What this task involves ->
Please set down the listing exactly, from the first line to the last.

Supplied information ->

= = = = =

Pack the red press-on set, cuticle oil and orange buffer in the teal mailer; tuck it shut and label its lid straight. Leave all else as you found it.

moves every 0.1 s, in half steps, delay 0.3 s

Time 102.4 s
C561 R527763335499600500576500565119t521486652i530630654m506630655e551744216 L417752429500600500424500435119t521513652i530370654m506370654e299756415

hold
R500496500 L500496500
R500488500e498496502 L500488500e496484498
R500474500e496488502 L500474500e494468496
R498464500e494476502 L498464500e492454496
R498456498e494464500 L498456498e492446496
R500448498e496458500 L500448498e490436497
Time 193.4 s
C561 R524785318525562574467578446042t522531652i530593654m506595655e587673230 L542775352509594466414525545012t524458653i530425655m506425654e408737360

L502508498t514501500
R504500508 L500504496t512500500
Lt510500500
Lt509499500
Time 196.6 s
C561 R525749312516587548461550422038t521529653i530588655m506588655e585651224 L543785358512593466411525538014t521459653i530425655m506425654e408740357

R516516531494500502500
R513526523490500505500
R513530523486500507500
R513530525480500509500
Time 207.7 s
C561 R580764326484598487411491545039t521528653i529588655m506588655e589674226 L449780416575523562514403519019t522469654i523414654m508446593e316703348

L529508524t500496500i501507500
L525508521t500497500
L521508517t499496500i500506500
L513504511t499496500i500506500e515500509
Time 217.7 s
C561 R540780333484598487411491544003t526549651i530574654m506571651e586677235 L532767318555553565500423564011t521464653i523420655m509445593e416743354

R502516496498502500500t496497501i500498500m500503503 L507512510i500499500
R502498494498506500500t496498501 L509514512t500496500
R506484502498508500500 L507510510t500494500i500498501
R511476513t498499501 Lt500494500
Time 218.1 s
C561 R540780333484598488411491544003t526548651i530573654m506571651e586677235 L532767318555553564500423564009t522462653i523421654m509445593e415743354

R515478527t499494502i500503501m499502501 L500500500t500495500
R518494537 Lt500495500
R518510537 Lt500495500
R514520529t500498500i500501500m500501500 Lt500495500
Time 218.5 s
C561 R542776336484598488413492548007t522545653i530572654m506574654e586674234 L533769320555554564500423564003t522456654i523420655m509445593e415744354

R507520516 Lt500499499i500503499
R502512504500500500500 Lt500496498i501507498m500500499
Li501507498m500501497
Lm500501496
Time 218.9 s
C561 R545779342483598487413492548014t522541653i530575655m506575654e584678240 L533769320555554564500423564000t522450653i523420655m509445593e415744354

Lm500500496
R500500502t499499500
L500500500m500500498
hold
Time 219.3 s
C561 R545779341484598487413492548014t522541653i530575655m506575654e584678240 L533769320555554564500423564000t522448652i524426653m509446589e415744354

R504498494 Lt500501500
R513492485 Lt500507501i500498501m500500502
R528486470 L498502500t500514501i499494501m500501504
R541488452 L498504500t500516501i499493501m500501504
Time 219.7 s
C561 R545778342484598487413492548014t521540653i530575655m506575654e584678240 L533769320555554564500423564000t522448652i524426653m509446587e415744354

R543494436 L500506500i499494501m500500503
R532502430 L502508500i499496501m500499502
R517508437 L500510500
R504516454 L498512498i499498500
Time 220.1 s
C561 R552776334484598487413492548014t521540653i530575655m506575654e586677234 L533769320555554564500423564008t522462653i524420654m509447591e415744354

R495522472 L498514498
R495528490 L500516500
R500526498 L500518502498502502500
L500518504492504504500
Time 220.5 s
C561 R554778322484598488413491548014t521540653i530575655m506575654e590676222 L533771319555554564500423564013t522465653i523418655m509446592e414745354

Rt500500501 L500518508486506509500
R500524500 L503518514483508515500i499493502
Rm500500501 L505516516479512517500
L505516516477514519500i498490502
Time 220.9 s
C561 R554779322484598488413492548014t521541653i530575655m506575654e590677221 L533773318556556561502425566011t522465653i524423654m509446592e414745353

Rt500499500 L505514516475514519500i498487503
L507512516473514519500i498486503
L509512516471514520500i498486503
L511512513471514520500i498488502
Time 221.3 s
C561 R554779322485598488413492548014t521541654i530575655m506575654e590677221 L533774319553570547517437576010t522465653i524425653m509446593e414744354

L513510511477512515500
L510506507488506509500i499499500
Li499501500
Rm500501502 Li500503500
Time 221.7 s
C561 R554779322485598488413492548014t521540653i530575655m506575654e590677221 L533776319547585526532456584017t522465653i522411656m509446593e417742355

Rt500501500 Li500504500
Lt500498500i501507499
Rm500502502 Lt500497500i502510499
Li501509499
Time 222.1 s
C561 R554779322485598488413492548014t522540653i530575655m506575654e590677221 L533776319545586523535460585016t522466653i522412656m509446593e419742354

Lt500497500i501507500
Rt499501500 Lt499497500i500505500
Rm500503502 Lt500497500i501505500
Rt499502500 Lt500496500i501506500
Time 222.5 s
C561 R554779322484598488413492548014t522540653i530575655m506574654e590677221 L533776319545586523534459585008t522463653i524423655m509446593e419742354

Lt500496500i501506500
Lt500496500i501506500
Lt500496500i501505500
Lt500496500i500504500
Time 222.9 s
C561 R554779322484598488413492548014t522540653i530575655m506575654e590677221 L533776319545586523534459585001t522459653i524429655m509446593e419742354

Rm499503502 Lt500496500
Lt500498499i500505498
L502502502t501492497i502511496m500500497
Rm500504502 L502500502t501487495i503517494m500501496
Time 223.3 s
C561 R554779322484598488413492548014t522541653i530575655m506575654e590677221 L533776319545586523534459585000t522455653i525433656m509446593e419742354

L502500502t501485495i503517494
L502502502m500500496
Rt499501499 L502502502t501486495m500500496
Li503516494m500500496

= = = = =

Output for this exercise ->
Pack the red press-on set, cuticle oil and orange buffer in the teal mailer; tuck it shut and label its lid straight. Leave all else as you found it.

moves every 0.1 s, in half steps, delay 0.3 s

Time 102.4 s
C561 R527763335499600500576500565119t521486652i530630654m506630655e551744216 L417752429500600500424500435119t521513652i530370654m506370654e299756415

hold
R500496500 L500496500
R500488500e498496502 L500488500e496484498
R500474500e496488502 L500474500e494468496
R498464500e494476502 L498464500e492454496
R498456498e494464500 L498456498e492446496
R500448498e496458500 L500448498e490436497
Time 193.4 s
C561 R524785318525562574467578446042t522531652i530593654m506595655e587673230 L542775352509594466414525545012t524458653i530425655m506425654e408737360

L502508498t514501500
R504500508 L500504496t512500500
Lt510500500
Lt509499500
Time 196.6 s
C561 R525749312516587548461550422038t521529653i530588655m506588655e585651224 L543785358512593466411525538014t521459653i530425655m506425654e408740357

R516516531494500502500
R513526523490500505500
R513530523486500507500
R513530525480500509500
Time 207.7 s
C561 R580764326484598487411491545039t521528653i529588655m506588655e589674226 L449780416575523562514403519019t522469654i523414654m508446593e316703348

L529508524t500496500i501507500
L525508521t500497500
L521508517t499496500i500506500
L513504511t499496500i500506500e515500509
Time 217.7 s
C561 R540780333484598487411491544003t526549651i530574654m506571651e586677235 L532767318555553565500423564011t521464653i523420655m509445593e416743354

R502516496498502500500t496497501i500498500m500503503 L507512510i500499500
R502498494498506500500t496498501 L509514512t500496500
R506484502498508500500 L507510510t500494500i500498501
R511476513t498499501 Lt500494500
Time 218.1 s
C561 R540780333484598488411491544003t526548651i530573654m506571651e586677235 L532767318555553564500423564009t522462653i523421654m509445593e415743354

R515478527t499494502i500503501m499502501 L500500500t500495500
R518494537 Lt500495500
R518510537 Lt500495500
R514520529t500498500i500501500m500501500 Lt500495500
Time 218.5 s
C561 R542776336484598488413492548007t522545653i530572654m506574654e586674234 L533769320555554564500423564003t522456654i523420655m509445593e415744354

R507520516 Lt500499499i500503499
R502512504500500500500 Lt500496498i501507498m500500499
Li501507498m500501497
Lm500501496
Time 218.9 s
C561 R545779342483598487413492548014t522541653i530575655m506575654e584678240 L533769320555554564500423564000t522450653i523420655m509445593e415744354

Lm500500496
R500500502t499499500
L500500500m500500498
hold
Time 219.3 s
C561 R545779341484598487413492548014t522541653i530575655m506575654e584678240 L533769320555554564500423564000t522448652i524426653m509446589e415744354

R504498494 Lt500501500
R513492485 Lt500507501i500498501m500500502
R528486470 L498502500t500514501i499494501m500501504
R541488452 L498504500t500516501i499493501m500501504
Time 219.7 s
C561 R545778342484598487413492548014t521540653i530575655m506575654e584678240 L533769320555554564500423564000t522448652i524426653m509446587e415744354

R543494436 L500506500i499494501m500500503
R532502430 L502508500i499496501m500499502
R517508437 L500510500
R504516454 L498512498i499498500
Time 220.1 s
C561 R552776334484598487413492548014t521540653i530575655m506575654e586677234 L533769320555554564500423564008t522462653i524420654m509447591e415744354

R495522472 L498514498
R495528490 L500516500
R500526498 L500518502498502502500
L500518504492504504500
Time 220.5 s
C561 R554778322484598488413491548014t521540653i530575655m506575654e590676222 L533771319555554564500423564013t522465653i523418655m509446592e414745354

Rt500500501 L500518508486506509500
R500524500 L503518514483508515500i499493502
Rm500500501 L505516516479512517500
L505516516477514519500i498490502
Time 220.9 s
C561 R554779322484598488413492548014t521541653i530575655m506575654e590677221 L533773318556556561502425566011t522465653i524423654m509446592e414745353

Rt500499500 L505514516475514519500i498487503
L507512516473514519500i498486503
L509512516471514520500i498486503
L511512513471514520500i498488502
Time 221.3 s
C561 R554779322485598488413492548014t521541654i530575655m506575654e590677221 L533774319553570547517437576010t522465653i524425653m509446593e414744354

L513510511477512515500
L510506507488506509500i499499500
Li499501500
Rm500501502 Li500503500
Time 221.7 s
C561 R554779322485598488413492548014t521540653i530575655m506575654e590677221 L533776319547585526532456584017t522465653i522411656m509446593e417742355

Rt500501500 Li500504500
Lt500498500i501507499
Rm500502502 Lt500497500i502510499
Li501509499
Time 222.1 s
C561 R554779322485598488413492548014t522540653i530575655m506575654e590677221 L533776319545586523535460585016t522466653i522412656m509446593e419742354

Lt500497500i501507500
Rt499501500 Lt499497500i500505500
Rm500503502 Lt500497500i501505500
Rt499502500 Lt500496500i501506500
Time 222.5 s
C561 R554779322484598488413492548014t522540653i530575655m506574654e590677221 L533776319545586523534459585008t522463653i524423655m509446593e419742354

Lt500496500i501506500
Lt500496500i501506500
Lt500496500i501505500
Lt500496500i500504500
Time 222.9 s
C561 R554779322484598488413492548014t522540653i530575655m506575654e590677221 L533776319545586523534459585001t522459653i524429655m509446593e419742354

Rm499503502 Lt500496500
Lt500498499i500505498
L502502502t501492497i502511496m500500497
Rm500504502 L502500502t501487495i503517494m500501496
Time 223.3 s
C561 R554779322484598488413492548014t522541653i530575655m506575654e590677221 L533776319545586523534459585000t522455653i525433656m509446593e419742354

L502500502t501485495i503517494
L502502502m500500496
Rt499501499 L502502502t501486495m500500496
Li503516494m500500496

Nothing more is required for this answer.